Depuis quelques jours, un débat est relancé sur l'origine des maladies zoonotiques, transmises de l'animal à l'homme, à la suite de l'épisode du MV Hondius, un navire de croisière attendu aux Canaries avec à son bord un foyer d'hantavirus. Selon Franceinfo - Santé, le leader insoumis Jean-Luc Mélenchon estime que les zoonoses se multiplient à cause de la chute de la biodiversité et du changement climatique.
Ce débat trouve son origine dans les récents cas d'hantavirus, une maladie rare en France, mais dont la zone d'endémie s'étend. Jean-Luc Mélenchon a déclaré sur X : « Hantavirus : nouvel exemple de maladie écologique. Les zoonoses se multiplient à cause de la chute de la biodiversité et du changement climatique. Qu’a fait Macron pour nous préparer ? Rien sinon détruire ce qui était le meilleur système de santé du monde. »
Ce qu'il faut retenir
- Le lien entre l'effondrement de la biodiversité et la propagation des zoonoses est largement documenté.
- Le changement climatique est considéré comme un facteur aggravant indirect plutôt que comme une cause directe.
- La biodiversité riche joue un rôle protecteur en diluant les virus entre de nombreuses espèces.
Le lien entre biodiversité et zoonoses
Le mécanisme de transmission des zoonoses est connu. Lorsque l'on déforeste, intensifie l'élevage ou grignote les prairies, on rapproche les humains des animaux porteurs de virus, ce qui favorise le risque de transmission. Selon Serge Morand, biologiste au CNRS et spécialiste des maladies transmises par les rongeurs, « quand on déforeste, quand on intensifie l'élevage, quand on grignote les prairies, on rapproche les humains des animaux porteurs de virus et on favorise le risque de transmission ».
Certaines espèces s'adaptent à notre environnement, notamment les rongeurs et les moustiques, ce qui augmente le risque de transmission des virus. La biodiversité riche joue un rôle protecteur en diluant les virus entre de nombreuses espèces, réduisant ainsi le risque de transmission à l'humain.

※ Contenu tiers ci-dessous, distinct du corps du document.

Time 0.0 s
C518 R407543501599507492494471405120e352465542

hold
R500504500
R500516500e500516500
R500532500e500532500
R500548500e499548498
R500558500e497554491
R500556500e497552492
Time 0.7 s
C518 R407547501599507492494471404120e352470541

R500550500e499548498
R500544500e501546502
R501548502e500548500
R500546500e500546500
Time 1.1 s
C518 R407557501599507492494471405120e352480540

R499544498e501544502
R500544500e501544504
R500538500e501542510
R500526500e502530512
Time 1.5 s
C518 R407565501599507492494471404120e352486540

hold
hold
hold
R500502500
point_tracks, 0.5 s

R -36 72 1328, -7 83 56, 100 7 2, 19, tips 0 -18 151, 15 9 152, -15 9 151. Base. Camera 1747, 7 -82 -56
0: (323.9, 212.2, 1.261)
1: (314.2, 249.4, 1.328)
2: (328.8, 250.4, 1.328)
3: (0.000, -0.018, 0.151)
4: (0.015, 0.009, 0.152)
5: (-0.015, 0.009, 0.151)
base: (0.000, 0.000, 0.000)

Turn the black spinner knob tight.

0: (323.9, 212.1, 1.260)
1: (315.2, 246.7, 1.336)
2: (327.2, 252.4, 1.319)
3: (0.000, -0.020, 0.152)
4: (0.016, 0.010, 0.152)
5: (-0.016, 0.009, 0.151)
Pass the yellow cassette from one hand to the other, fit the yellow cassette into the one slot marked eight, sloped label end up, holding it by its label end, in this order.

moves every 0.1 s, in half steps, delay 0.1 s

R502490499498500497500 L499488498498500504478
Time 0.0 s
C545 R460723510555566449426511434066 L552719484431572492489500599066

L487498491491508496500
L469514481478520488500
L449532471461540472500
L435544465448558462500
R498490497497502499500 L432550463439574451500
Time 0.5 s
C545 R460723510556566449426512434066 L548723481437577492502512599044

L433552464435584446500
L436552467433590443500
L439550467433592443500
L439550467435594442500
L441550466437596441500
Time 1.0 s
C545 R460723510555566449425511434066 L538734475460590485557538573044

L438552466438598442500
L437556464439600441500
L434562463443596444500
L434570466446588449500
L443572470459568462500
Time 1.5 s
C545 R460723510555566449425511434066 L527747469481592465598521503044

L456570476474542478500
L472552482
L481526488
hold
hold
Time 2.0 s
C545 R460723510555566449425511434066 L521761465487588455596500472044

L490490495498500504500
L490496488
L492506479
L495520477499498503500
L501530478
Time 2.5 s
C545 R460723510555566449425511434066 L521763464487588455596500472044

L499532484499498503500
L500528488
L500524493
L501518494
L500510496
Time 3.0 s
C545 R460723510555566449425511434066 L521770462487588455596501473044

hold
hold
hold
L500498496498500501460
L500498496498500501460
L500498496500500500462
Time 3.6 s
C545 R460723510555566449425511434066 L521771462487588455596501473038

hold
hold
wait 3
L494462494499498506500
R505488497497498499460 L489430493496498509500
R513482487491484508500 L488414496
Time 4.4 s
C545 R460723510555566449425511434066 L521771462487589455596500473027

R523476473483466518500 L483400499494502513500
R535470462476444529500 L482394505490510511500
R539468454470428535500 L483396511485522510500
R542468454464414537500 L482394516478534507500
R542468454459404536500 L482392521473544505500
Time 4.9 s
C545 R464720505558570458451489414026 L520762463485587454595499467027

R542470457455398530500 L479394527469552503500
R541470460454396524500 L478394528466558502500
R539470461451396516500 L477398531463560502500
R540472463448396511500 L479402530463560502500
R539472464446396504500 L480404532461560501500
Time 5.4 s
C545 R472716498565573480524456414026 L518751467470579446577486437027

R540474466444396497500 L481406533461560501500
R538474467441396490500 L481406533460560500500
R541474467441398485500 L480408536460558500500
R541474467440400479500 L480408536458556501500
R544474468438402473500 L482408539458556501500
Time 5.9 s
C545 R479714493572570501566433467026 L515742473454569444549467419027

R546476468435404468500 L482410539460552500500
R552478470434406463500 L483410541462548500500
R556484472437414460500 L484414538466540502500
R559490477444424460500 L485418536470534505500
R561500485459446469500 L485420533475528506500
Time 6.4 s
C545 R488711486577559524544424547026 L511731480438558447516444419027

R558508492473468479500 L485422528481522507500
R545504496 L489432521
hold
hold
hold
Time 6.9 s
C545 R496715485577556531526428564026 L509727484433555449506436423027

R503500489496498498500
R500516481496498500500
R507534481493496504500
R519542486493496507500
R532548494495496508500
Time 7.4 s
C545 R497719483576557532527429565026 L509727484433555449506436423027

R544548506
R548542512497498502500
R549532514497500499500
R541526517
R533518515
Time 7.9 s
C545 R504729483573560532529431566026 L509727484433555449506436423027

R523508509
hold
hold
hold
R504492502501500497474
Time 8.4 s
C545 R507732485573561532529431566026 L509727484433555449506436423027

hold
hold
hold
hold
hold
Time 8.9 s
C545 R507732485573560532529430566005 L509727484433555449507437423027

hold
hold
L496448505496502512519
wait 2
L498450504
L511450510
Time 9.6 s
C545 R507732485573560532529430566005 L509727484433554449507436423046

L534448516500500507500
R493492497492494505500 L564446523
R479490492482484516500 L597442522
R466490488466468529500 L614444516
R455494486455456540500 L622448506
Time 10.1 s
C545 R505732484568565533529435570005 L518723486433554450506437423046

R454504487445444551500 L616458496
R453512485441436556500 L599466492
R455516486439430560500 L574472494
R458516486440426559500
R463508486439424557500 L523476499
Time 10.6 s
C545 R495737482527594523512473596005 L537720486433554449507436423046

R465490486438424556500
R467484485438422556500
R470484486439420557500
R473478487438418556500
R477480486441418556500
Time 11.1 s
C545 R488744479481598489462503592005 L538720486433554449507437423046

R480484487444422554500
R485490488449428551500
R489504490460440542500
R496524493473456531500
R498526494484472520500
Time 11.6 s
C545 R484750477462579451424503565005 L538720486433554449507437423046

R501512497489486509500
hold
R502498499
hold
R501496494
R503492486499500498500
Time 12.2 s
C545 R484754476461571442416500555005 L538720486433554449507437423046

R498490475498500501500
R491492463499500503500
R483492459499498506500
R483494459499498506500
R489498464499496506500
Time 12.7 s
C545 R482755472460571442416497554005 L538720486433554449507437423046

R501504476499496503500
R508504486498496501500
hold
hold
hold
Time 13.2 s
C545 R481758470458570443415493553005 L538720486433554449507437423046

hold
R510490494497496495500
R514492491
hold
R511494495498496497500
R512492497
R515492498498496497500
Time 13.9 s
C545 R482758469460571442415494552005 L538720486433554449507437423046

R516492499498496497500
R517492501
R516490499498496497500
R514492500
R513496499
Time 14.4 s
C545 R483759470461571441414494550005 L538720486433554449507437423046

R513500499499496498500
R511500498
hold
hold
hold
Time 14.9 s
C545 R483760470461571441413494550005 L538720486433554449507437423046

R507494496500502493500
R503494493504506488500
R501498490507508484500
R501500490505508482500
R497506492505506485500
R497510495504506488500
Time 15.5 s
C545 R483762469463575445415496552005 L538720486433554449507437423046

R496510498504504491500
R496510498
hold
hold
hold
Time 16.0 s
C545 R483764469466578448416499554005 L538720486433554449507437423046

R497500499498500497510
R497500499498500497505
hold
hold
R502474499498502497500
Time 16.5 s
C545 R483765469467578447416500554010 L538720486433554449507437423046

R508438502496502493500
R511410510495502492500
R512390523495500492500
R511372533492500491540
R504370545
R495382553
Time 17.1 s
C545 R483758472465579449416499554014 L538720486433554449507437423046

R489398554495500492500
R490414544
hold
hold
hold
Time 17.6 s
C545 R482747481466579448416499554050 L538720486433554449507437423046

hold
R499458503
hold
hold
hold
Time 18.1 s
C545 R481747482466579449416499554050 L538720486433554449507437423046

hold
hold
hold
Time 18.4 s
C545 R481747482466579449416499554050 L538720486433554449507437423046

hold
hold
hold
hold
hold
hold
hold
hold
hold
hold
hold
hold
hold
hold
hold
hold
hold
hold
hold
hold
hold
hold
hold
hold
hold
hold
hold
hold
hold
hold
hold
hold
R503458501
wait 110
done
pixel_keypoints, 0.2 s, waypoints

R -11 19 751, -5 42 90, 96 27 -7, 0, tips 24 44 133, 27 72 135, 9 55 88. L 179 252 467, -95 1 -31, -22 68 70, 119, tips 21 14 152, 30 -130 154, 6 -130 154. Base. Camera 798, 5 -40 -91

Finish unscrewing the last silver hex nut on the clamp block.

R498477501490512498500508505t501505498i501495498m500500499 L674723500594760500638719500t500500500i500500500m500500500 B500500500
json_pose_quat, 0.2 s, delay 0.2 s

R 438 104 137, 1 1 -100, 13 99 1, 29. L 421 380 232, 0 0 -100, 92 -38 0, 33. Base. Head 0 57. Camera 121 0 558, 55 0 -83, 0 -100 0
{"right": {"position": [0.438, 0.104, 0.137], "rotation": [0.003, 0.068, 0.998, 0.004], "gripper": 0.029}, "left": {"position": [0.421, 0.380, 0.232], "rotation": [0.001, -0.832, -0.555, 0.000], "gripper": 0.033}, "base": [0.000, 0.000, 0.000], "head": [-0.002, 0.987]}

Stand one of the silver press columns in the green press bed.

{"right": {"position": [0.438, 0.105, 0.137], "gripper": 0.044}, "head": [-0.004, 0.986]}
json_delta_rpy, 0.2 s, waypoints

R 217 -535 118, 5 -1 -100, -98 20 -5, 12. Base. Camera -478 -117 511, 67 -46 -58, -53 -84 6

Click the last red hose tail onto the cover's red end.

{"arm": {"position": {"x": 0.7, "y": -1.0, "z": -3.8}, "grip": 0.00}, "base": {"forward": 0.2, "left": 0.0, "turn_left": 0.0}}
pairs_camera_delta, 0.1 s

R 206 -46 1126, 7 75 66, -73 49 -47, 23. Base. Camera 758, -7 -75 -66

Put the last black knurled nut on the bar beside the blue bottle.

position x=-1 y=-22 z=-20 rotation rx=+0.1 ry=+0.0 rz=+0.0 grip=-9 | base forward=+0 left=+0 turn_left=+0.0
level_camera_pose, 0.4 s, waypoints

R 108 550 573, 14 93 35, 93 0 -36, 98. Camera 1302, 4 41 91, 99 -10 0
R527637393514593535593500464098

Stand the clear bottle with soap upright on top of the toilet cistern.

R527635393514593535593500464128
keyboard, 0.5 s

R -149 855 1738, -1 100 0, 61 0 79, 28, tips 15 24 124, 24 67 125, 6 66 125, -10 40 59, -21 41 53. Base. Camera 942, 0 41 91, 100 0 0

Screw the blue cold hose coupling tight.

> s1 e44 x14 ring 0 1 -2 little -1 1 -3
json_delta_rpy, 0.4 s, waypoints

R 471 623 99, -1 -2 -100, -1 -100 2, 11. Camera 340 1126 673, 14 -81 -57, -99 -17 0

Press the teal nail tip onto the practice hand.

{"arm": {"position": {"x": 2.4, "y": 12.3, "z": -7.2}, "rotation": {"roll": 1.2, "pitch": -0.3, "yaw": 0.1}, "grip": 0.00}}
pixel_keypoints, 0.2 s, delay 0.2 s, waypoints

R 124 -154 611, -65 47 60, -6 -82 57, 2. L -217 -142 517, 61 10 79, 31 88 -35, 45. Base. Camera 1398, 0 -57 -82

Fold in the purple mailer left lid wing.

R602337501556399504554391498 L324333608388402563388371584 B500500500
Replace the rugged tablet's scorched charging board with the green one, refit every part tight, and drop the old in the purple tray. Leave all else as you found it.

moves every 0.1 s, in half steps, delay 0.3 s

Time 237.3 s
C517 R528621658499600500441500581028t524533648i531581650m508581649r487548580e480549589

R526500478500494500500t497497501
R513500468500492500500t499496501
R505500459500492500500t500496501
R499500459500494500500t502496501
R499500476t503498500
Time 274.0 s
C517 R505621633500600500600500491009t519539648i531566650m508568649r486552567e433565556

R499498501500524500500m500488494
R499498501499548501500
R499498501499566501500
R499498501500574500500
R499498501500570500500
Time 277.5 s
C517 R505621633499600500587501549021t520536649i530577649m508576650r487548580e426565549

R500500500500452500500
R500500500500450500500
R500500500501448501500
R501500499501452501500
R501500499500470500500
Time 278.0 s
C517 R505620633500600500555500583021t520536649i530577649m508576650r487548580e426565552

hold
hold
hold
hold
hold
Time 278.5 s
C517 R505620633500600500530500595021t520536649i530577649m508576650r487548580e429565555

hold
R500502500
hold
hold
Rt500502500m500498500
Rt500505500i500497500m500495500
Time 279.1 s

Le rôle du changement climatique
Le changement climatique est considéré comme un facteur aggravant indirect plutôt que comme une cause directe de la multiplication des zoonoses. Il n'existe pas de lien direct établi entre réchauffement climatique et hantavirus, mais un effet indirect qui passe principalement par la perte de biodiversité et la modification de l'écologie des rongeurs.
Serge Morand précise que le dérèglement climatique provoque de plus en plus de phénomènes météorologiques extrêmes, comme les tempêtes, qui ont une incidence sur la densité et les déplacements des rongeurs. Les populations de rongeurs porteurs potentiels d'hantavirus connaissent régulièrement des « pullulations », c'est-à-dire des explosions démographiques qui peuvent multiplier leur densité par 50, 300, voire 500 dans le cas des campagnols européens.
Les conséquences en France
En France, l'hantavirus reste une maladie rare avec environ 100 cas par an, principalement dus au virus Puumala. Cependant, selon Santé publique France, la zone d'endémie s'étend. Quelque 43 départements ont aujourd'hui enregistré au moins un cas, contre 31 en 2015. Cette extension géographique est cohérente avec l'évolution des écosystèmes et des conditions climatiques.
En conclusion, la multiplication des zoonoses est un problème complexe qui nécessite une approche globale, prenant en compte à la fois la biodiversité et le changement climatique. Il est essentiel de continuer à suivre de près l'évolution de la situation et de prendre des mesures concrètes pour prévenir la transmission de ces maladies.